Implications for the market
Decentralized data markets and machine learning models can break the data monopoly that modern corporations have. For the past 20 years, they have been engaged in standardization and trading of the main source of value on the Internet: proprietary data networks and the impact they have. But now the creation of value is no longer connected with data, but with algorithms.
Cycles of standardization and commercialization of technology. We are nearing the end of an era of data monopolizing networks.In other words, they
create a business model of artificial intelligence, based on direct interaction , provide both the provision of data and the training of models.
The emergence of decentralized markets for data and machine learning models can lead to the creation of the most powerful AI in the world. Due to direct economic incentives, they could get the most valuable data and models. Their power is enhanced by multi-sided network effects. The monopolies of Web 2.0 era network data are turning into everyday goods and becoming good material for a new conglomeration. Probably, we have a few more years to go, but we are going in the right direction.
As the example of the recommender system shows,
the search process is globally inverted . Now people are looking for goods - and in the future, goods will search for people and compete for them. Each consumer will have personal curation markets, in which recommendation systems will compete for placing the most relevant content on their channels. And relevance will be determined by the consumer.
New models will allow us to get the same benefits from powerful services based on machine learning, to which we are accustomed to the example of Google and Facebook services. But without providing personal data.
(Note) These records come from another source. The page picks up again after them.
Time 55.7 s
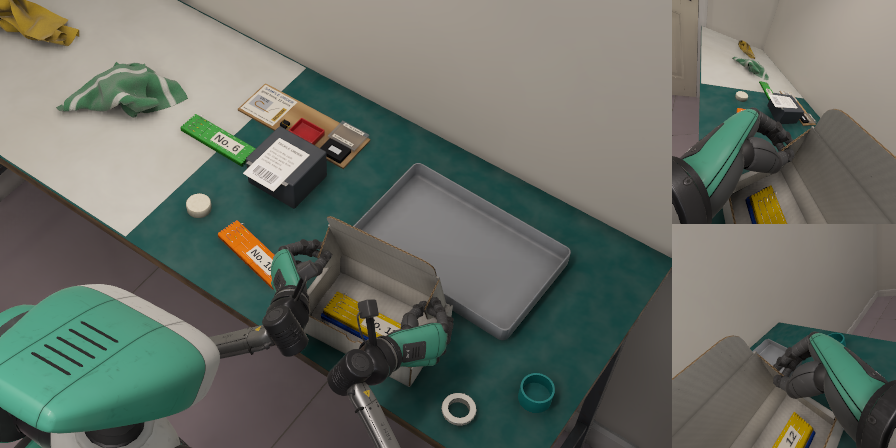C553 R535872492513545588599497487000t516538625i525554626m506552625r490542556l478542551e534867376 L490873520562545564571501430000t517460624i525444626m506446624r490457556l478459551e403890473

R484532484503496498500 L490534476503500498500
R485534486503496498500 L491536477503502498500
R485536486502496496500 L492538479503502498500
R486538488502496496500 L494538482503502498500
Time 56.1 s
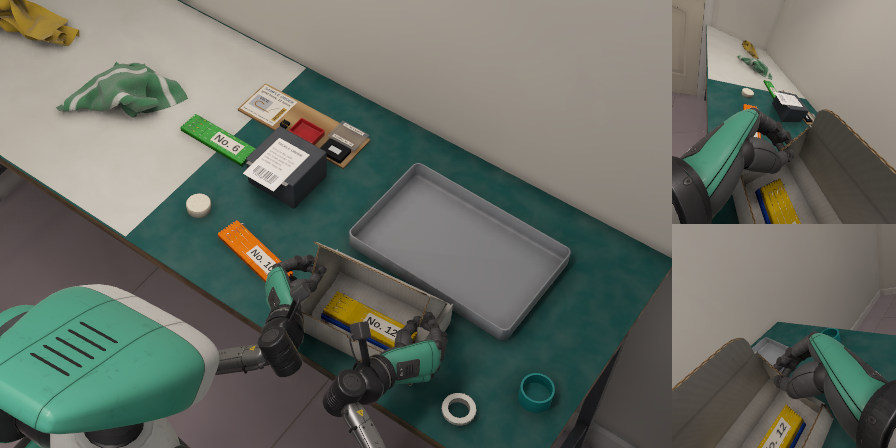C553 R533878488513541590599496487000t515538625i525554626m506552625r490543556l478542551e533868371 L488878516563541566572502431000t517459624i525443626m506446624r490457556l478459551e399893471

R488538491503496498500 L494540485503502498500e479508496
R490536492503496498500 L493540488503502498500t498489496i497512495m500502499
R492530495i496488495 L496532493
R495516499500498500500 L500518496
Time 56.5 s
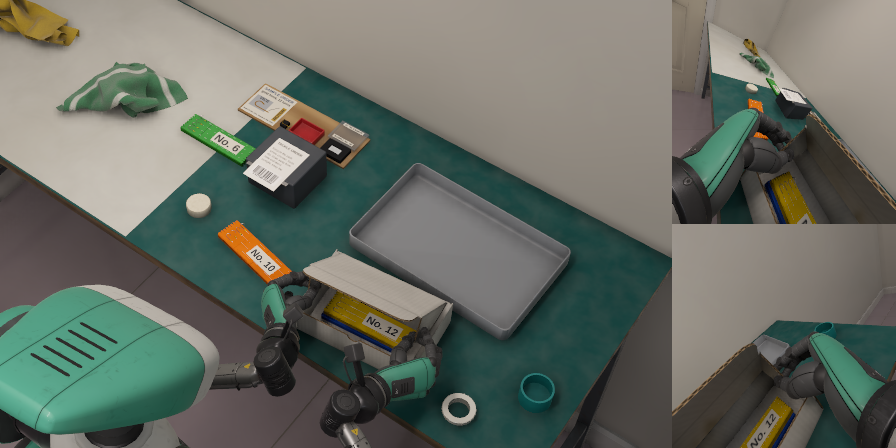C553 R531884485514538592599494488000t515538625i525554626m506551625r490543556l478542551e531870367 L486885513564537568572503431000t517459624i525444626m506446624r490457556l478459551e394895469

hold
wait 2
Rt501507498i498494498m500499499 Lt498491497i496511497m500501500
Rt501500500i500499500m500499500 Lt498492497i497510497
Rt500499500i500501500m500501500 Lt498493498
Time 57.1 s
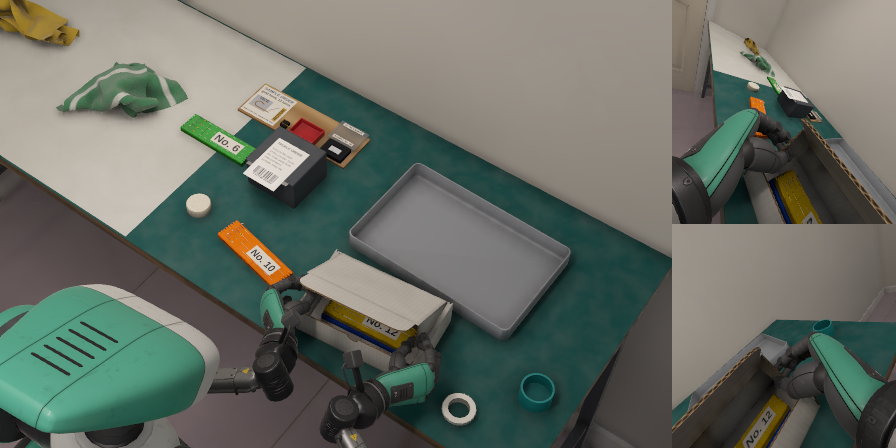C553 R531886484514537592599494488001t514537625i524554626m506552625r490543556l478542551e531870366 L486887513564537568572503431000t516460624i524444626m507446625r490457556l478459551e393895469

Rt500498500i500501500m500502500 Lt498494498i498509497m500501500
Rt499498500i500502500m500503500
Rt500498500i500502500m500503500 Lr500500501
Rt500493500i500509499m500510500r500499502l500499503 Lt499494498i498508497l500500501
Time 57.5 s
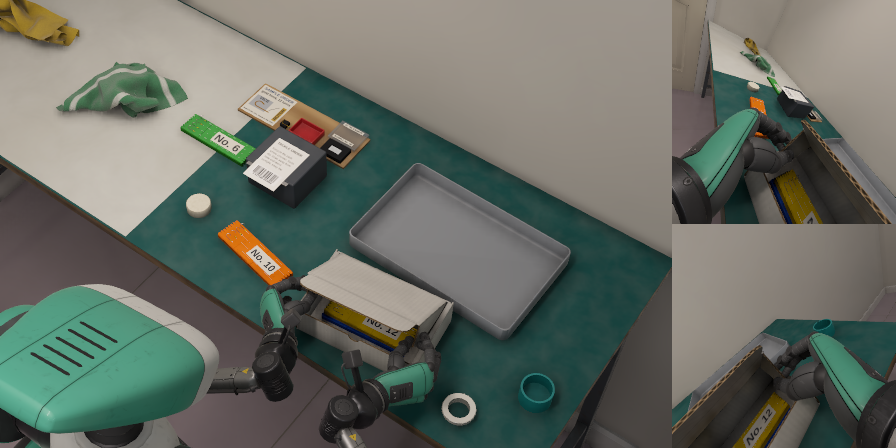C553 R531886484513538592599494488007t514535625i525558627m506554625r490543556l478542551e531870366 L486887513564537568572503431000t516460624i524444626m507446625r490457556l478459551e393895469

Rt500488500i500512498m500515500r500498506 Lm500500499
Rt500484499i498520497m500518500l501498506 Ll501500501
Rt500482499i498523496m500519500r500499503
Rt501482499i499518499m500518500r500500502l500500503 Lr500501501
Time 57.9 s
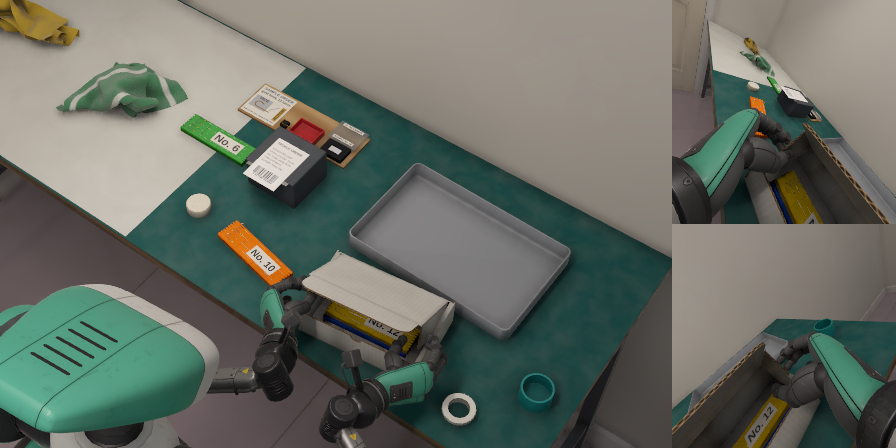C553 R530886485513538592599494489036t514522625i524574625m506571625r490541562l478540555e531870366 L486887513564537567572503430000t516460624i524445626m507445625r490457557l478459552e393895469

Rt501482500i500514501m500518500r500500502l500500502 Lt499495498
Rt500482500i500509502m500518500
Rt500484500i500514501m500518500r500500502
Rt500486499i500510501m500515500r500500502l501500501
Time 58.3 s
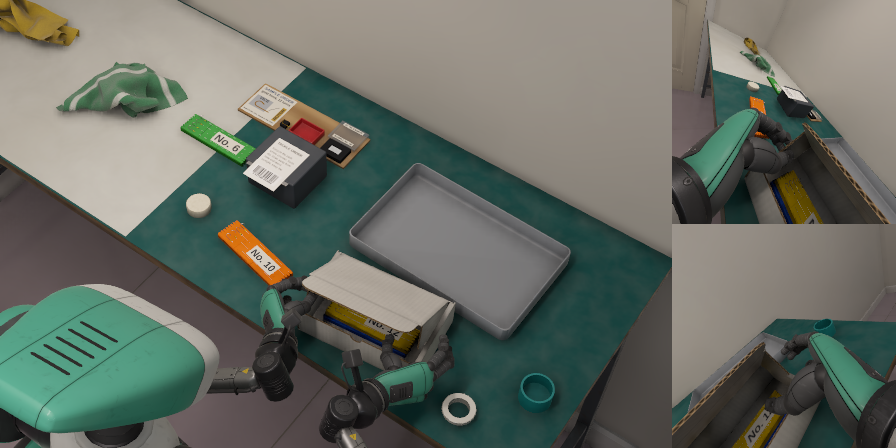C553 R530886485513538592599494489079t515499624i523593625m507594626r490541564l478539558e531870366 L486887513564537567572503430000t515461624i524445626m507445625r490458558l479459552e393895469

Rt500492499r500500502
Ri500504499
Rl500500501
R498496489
Finally, machine learning will grow faster, as any development engineer, and not just a small group of engineers at large Web 2.0 companies, will be able to access the open data marketplace.
Problems
First of all, safe computing methods are currently slow, and machine learning already requires a lot of computational power. On the other hand, interest in methods of safe computing begins to appear, and their productivity grows. Over the past six months, I have seen several new approaches that significantly improve the performance of the HE, MPC and ZKP.
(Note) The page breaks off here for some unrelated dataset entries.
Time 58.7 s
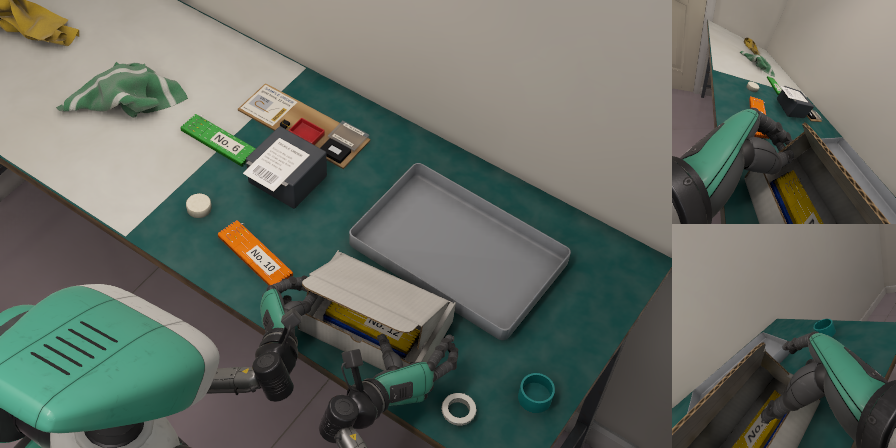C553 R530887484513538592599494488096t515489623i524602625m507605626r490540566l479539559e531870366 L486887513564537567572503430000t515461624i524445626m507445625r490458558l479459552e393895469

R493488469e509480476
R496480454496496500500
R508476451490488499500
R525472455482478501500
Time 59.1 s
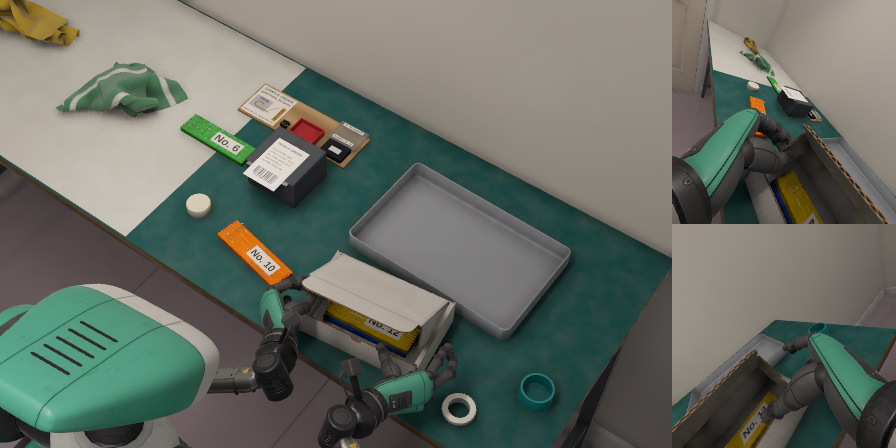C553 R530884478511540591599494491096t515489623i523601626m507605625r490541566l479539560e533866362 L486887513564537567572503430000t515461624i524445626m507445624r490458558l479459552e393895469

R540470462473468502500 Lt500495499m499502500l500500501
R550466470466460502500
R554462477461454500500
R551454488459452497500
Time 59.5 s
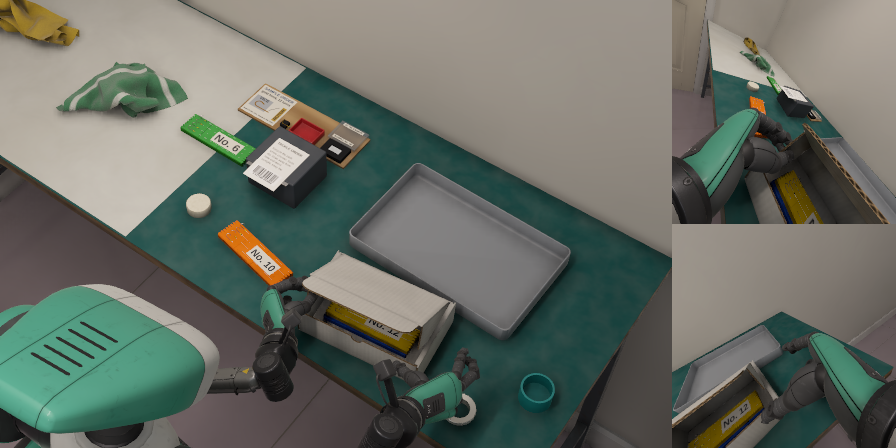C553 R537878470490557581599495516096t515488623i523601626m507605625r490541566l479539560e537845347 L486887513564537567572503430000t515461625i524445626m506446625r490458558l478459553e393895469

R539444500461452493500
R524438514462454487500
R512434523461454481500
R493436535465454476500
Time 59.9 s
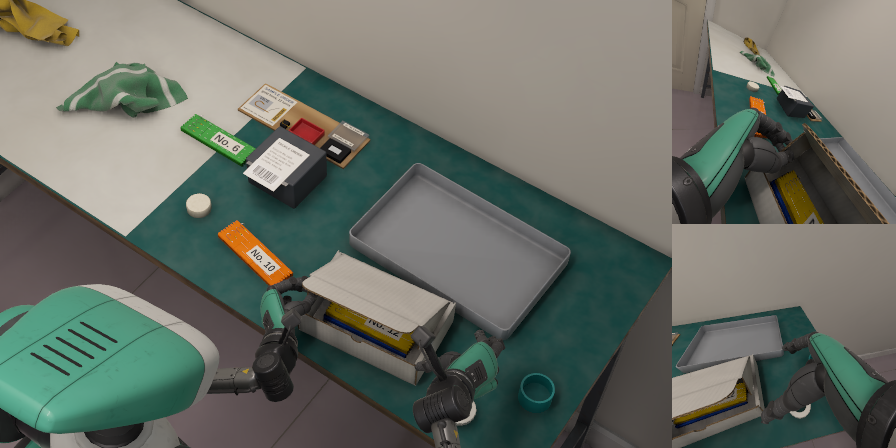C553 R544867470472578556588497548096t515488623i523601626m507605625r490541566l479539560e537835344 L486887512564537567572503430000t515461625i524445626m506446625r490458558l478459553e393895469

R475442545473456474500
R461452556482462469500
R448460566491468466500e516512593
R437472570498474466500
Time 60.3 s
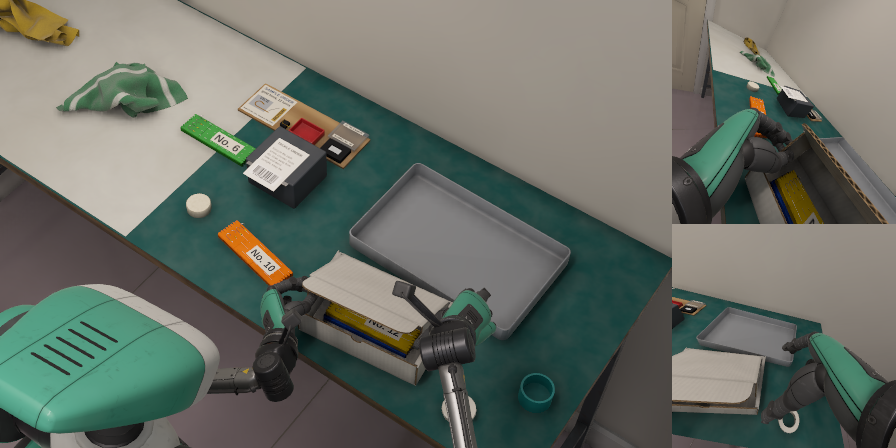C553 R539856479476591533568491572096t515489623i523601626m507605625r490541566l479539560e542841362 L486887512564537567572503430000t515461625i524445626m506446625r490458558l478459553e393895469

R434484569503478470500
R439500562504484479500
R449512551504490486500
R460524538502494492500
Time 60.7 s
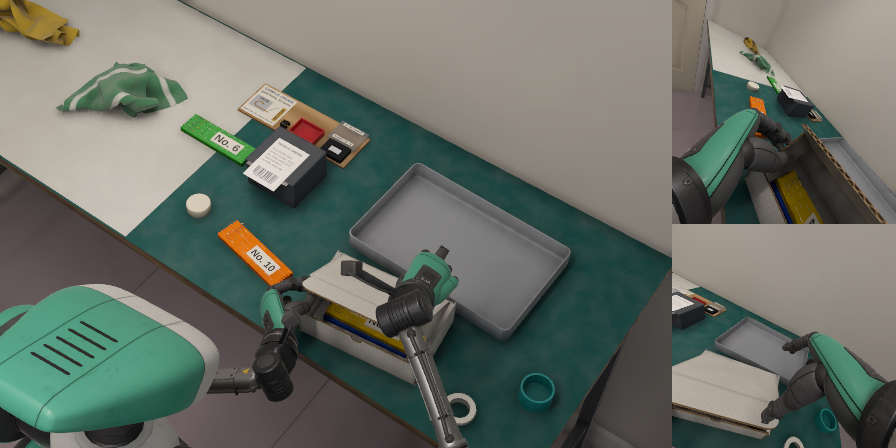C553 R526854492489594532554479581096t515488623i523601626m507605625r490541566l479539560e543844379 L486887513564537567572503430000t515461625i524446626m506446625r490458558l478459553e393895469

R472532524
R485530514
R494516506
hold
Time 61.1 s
It is difficult to determine the value of a particular data set or model for a metamodel.
Clearing and formatting crowdsourced data is also not easy. Most likely, a number of tools will be used in combination with each other, and standardization processes will begin in the segment with the active participation of small companies.
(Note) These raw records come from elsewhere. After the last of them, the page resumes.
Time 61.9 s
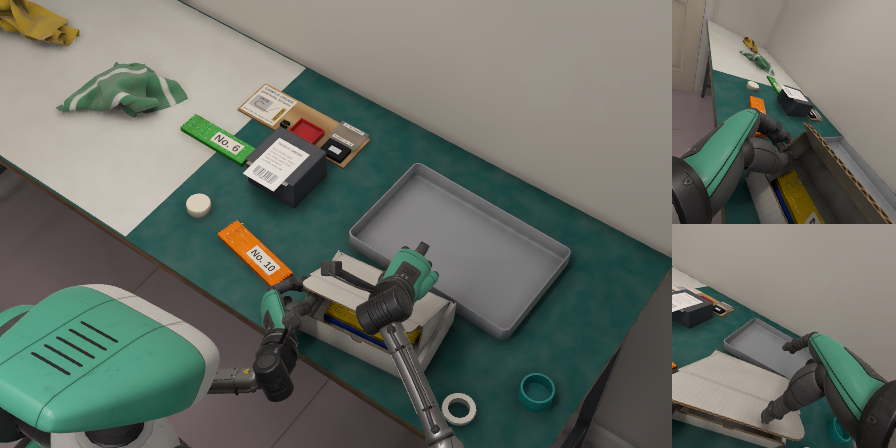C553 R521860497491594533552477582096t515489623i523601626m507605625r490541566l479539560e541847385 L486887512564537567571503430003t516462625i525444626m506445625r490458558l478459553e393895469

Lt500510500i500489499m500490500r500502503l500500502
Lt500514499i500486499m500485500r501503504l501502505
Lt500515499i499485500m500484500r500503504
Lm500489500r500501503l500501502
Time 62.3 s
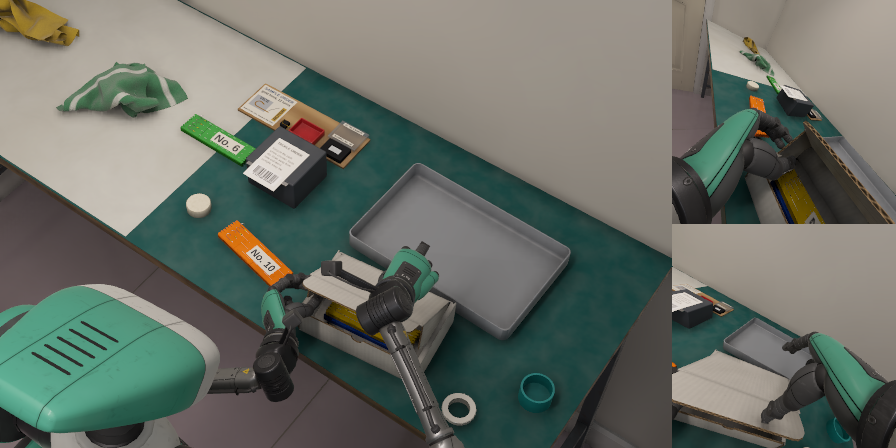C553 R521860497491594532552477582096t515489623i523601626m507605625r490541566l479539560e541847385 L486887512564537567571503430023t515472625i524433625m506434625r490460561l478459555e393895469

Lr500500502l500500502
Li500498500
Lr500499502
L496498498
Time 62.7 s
Finally, paradoxically, the business model for creating such a generalized system is less obvious than in the case of a private system. The same situation with many new crypto-primitives, including with supervising markets.
Conclusion
The combination of machine learning based on private data with blockchain-rewards can lead to the creation of the most productive artificial intelligence systems for various purposes. Now there are big technical problems, which in time seem quite solvable. This segment has enormous potential in the long term, and its development may weaken the dominant position of large Internet companies in data access. These systems even inspire some fears: they load themselves, develop themselves, consume confidential data and become almost unkillable, making me wonder if their creation would lead to the appearance of the most powerful
Moloch in history. In any case, these systems are another example of how cryptocurrencies can first slowly, and then rapidly break into all spheres of economic activity.